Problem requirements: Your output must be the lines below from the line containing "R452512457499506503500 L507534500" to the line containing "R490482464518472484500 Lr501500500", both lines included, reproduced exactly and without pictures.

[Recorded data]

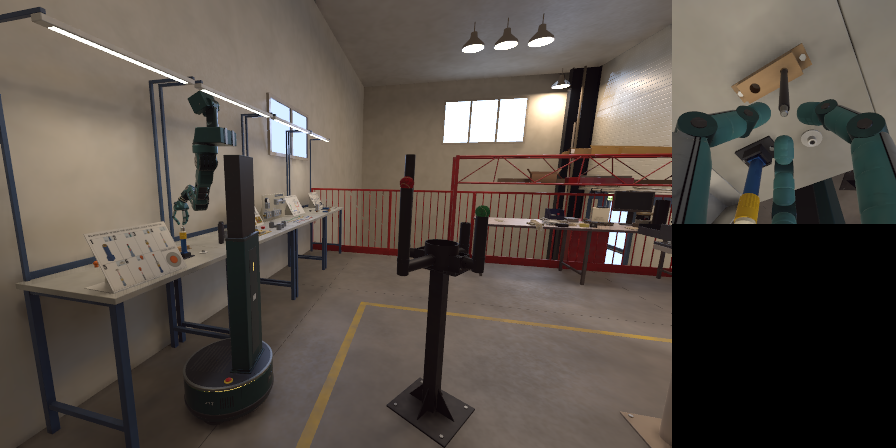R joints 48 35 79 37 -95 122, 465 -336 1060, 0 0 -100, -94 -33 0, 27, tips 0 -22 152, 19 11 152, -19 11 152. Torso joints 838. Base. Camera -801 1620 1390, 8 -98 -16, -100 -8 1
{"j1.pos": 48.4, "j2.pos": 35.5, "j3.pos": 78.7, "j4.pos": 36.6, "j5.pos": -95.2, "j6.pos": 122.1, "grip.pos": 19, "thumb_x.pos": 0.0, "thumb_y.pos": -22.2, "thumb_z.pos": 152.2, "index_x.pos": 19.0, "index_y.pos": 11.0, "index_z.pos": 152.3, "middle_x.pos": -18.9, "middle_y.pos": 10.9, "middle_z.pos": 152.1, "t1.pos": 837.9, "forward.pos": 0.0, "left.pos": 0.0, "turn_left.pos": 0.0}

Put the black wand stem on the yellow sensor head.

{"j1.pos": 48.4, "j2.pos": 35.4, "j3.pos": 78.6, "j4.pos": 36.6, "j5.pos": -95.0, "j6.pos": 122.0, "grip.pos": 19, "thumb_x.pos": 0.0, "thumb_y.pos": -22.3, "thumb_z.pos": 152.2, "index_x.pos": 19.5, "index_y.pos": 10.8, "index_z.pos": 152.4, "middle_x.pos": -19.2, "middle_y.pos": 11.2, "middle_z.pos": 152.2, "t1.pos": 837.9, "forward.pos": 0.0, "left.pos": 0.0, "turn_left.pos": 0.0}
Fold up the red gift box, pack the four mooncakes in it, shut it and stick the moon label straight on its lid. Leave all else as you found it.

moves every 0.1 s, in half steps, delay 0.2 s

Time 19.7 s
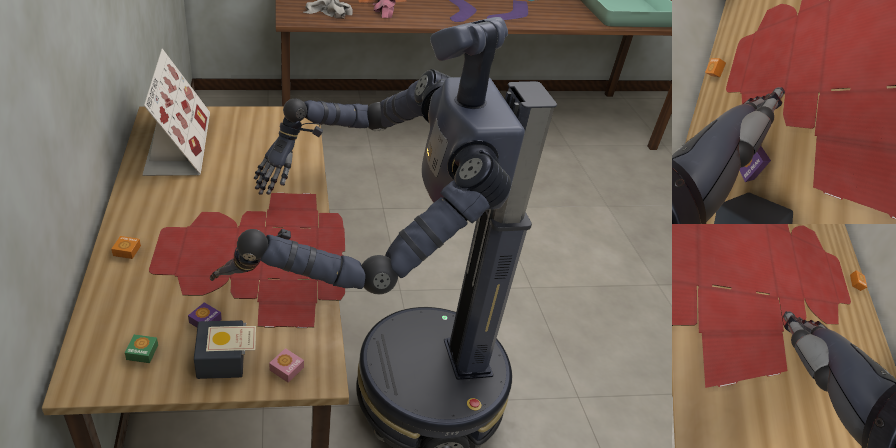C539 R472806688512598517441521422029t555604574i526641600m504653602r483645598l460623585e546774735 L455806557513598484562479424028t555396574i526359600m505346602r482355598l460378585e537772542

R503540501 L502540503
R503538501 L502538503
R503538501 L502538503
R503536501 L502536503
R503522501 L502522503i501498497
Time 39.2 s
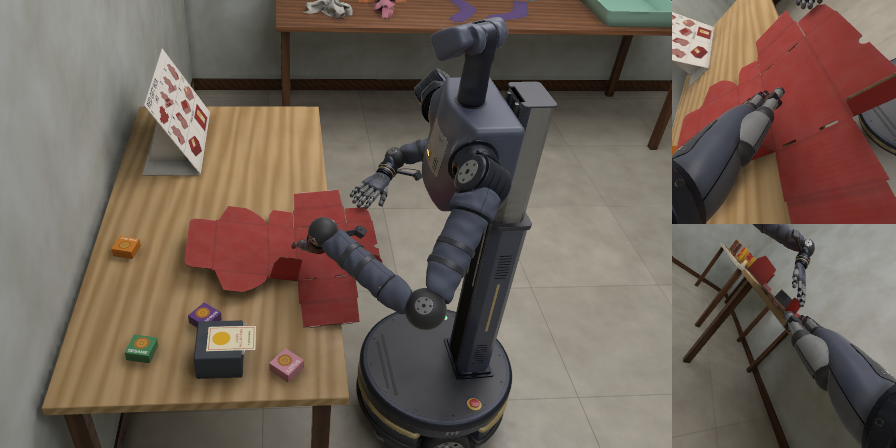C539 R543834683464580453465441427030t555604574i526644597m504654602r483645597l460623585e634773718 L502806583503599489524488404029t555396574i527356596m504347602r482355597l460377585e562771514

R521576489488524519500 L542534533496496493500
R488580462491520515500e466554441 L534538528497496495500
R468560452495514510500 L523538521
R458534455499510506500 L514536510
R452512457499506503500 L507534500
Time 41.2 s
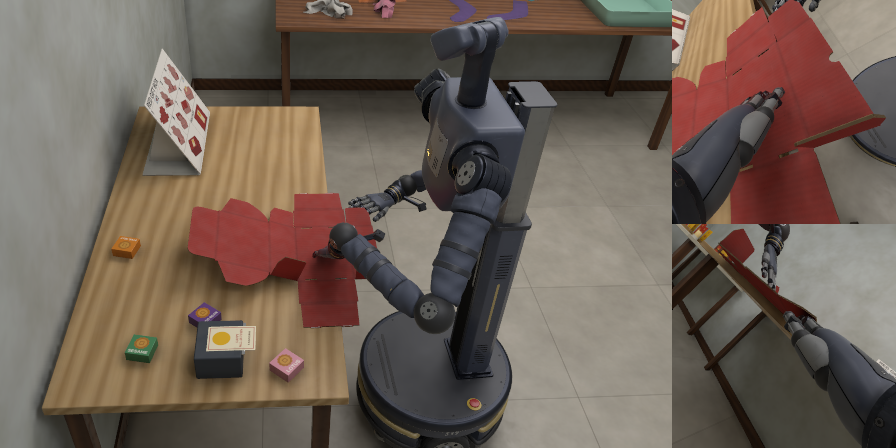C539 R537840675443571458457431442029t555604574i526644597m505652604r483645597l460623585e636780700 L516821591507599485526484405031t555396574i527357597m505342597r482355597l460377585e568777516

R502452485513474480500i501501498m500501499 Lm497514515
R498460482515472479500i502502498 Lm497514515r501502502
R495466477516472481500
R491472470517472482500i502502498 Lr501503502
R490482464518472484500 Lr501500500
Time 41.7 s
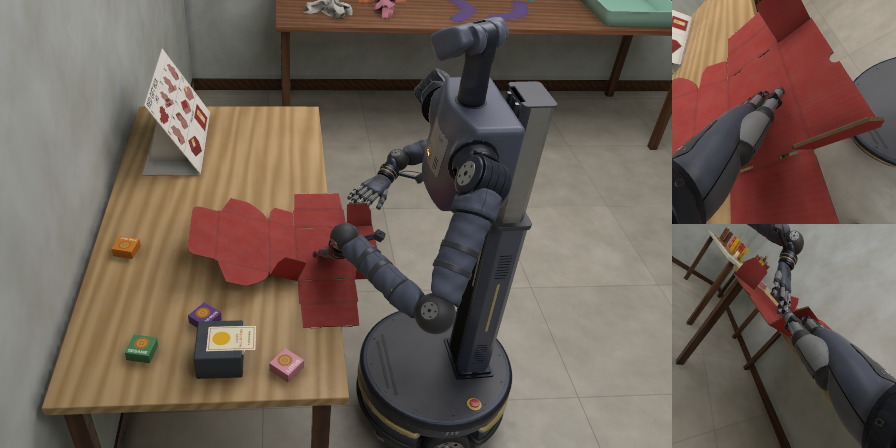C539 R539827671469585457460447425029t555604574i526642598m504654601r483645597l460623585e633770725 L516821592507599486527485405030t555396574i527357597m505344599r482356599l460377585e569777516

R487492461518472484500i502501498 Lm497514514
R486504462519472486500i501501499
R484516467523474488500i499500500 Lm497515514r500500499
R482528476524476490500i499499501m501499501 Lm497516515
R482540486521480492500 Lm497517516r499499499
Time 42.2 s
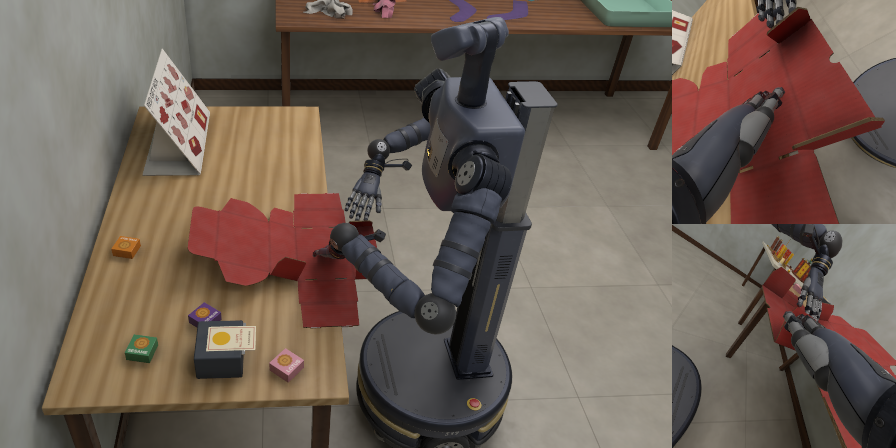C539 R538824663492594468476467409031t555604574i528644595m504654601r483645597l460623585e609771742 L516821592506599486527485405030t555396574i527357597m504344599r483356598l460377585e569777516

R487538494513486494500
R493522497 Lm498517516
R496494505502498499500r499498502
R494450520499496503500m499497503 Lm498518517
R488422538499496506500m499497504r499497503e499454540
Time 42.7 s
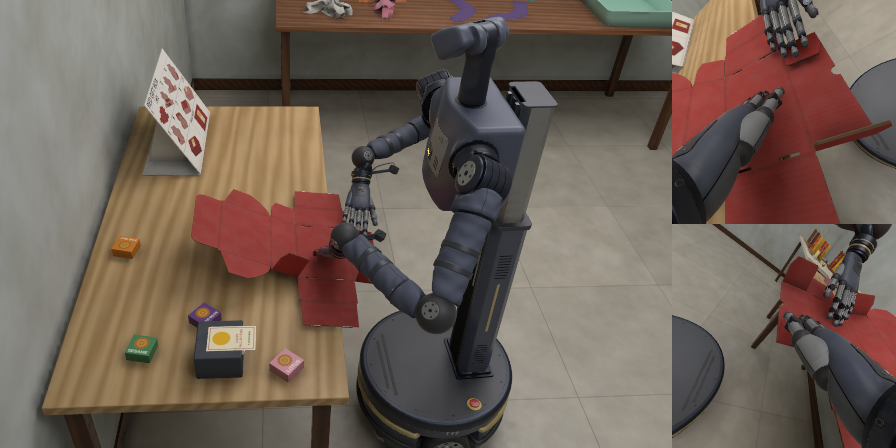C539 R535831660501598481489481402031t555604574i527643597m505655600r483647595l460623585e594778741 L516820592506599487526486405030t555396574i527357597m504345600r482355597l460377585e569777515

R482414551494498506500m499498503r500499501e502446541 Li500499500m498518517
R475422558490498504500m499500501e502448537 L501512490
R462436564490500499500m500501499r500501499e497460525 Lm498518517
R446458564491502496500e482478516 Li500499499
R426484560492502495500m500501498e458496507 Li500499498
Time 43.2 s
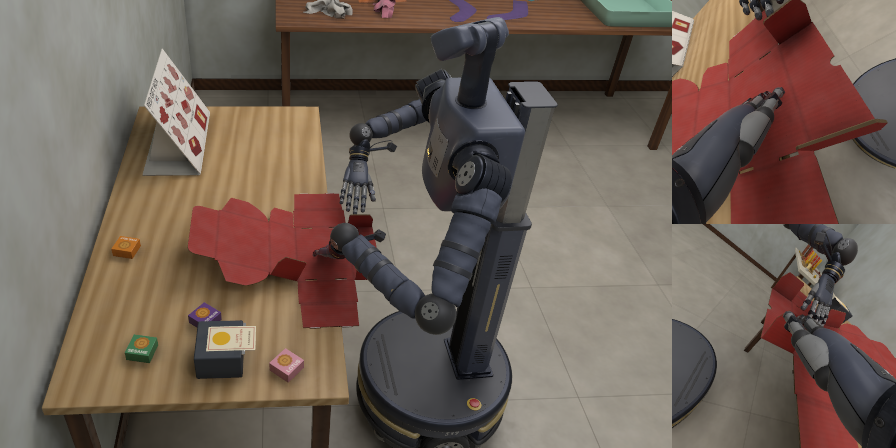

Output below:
R452512457499506503500 L507534500
Time 41.2 s
C539 R537840675443571458457431442029t555604574i526644597m505652604r483645597l460623585e636780700 L516821591507599485526484405031t555396574i527357597m505342597r482355597l460377585e568777516

R502452485513474480500i501501498m500501499 Lm497514515
R498460482515472479500i502502498 Lm497514515r501502502
R495466477516472481500
R491472470517472482500i502502498 Lr501503502
R490482464518472484500 Lr501500500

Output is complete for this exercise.